Commander Robert Gray
Robert Gray was born on 26 June 1902 in South Melbourne, elder son of Victorian-born parents Robert Gray Ovens and his wife Alice Jane Jago. She and her sons subsequently took the surname Gray. Young Robert was educated at South Melbourne College and Scotch College where he topped his class in 1911. He joined the RANC, Jervis Bay, as a Cadet Midshipman on 31 December 1915.
After spending 1920-21 in HMA Ships Australia and Melbourne, Gray was sent to Britain for courses and further sea training. He attended the Royal Naval Engineering College, Keyham, Devonport, in 1923-24 and returned to Australia in 1926 as Engineer Lieutenant. In that year, and again in 1929-33, he performed instructional duties at Flinders Naval Depot, Westernport, Victoria. Having served in HMAS Platypus and HMAS Canberra in 1926-29, he was promoted Engineer Lieutenant Commander in 1932 and commissioned HMAS Waterhen in 1934. On 12 February that year he married Betty Alyne ('Alice') Crooke at St John's Anglican Church, Darlinghurst, Sydney.
Strongly built, Gray was an accomplished athlete and played Rugby Union football. He was a sociable person and a good messmate, but a stern disciplinarian who earned, and kept, the respect of his men. As Senior Engineer (1934-37) in Canberra he was repeatedly recommended for accelerated promotion; on 30 June 1937 he became Engineer Commander. Following a posting to HMAS Penguin, where he was responsible for the maintenance of ships in reserve, he sailed to England in HMAS Albatross in 1938. He joined HMS Amphion as Engineer Officer in January 1939 and remained with her when she was recommissioned as HMAS Perth.
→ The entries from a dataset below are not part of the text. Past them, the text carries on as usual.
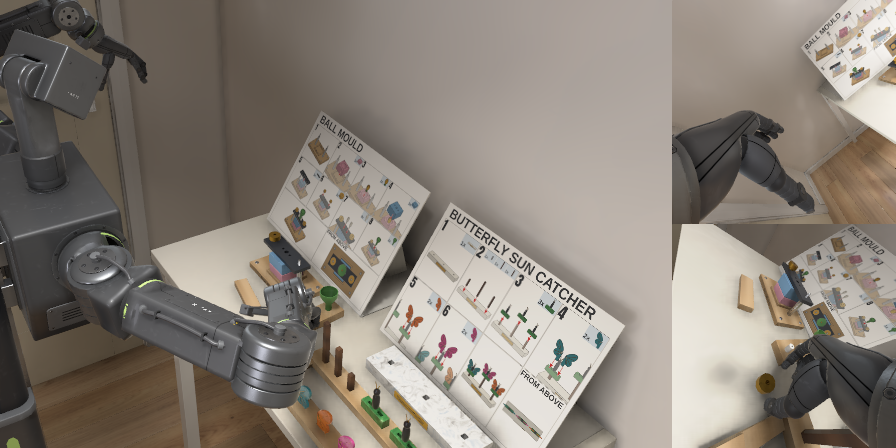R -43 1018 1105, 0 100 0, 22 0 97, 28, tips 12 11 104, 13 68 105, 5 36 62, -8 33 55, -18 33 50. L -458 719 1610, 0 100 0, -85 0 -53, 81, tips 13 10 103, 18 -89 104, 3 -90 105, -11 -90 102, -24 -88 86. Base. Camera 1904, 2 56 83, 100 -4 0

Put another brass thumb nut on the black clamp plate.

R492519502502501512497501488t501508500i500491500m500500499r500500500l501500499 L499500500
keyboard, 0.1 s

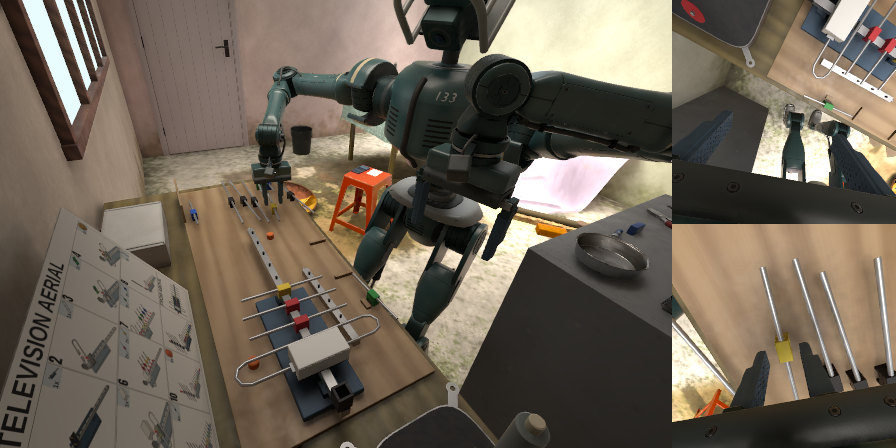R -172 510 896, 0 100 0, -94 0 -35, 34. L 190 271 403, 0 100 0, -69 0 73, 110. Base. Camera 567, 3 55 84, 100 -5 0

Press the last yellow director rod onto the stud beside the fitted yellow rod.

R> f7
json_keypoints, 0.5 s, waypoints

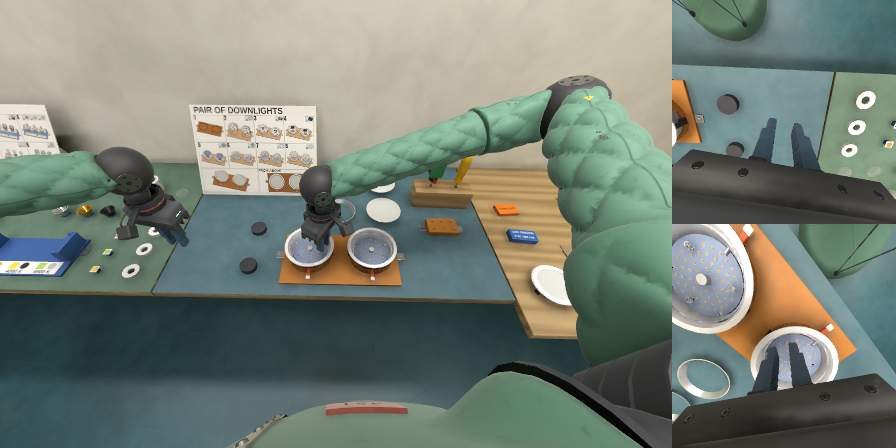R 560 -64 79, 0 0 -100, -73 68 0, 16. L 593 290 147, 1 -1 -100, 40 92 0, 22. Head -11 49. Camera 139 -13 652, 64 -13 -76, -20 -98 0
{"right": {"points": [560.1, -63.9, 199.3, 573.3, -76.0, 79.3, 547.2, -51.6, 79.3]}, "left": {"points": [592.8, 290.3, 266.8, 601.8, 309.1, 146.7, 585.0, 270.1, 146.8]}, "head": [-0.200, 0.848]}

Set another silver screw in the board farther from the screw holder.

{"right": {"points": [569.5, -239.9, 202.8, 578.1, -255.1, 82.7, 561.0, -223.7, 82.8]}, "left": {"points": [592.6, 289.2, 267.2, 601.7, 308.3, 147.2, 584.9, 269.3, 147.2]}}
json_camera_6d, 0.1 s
From the outbreak of World War II Perth was successively on the American and West Indian, Australian, and East Indian Stations. In December 1940 she joined the 7th Cruiser Squadron in the British Mediterranean Fleet. On 28 March 1941, in the early stages of the battle of Matapan, the squadron encountered a superior Italian force. Evading enemy shells, the cruisers attempted to draw the Italians towards the British battle fleet. Perth's engine room and boiler room staffs were required to make maximum speed while maintaining a thick smoke screen. Their success was attributed almost entirely to Gray's 'grim and cheerful resolution and to his exceptional powers of leadership coupled with outstanding technical ability'. He was awarded the DSO and mentioned in dispatches (1942).
Gray's Commanding Officer, Captain (Sir) Philip Bowyer-Smyth, RN, wrote of him in September 1941: 'He has shown himself to be undeterred by misfortune, ready and quick to improvise and of outstanding coolness, determination and courage under stress. Never defeated and never loses heart'. Perth was in Australian waters when Japan entered the war in December. Sent to help in the defence of Singapore and the Netherlands East Indies in February 1942, she was sunk off Java, at the northern entrance to Sunda Strait, on 1 March. Gray was officially declared missing, assumed drowned. His wife and 2-year-old son survived him.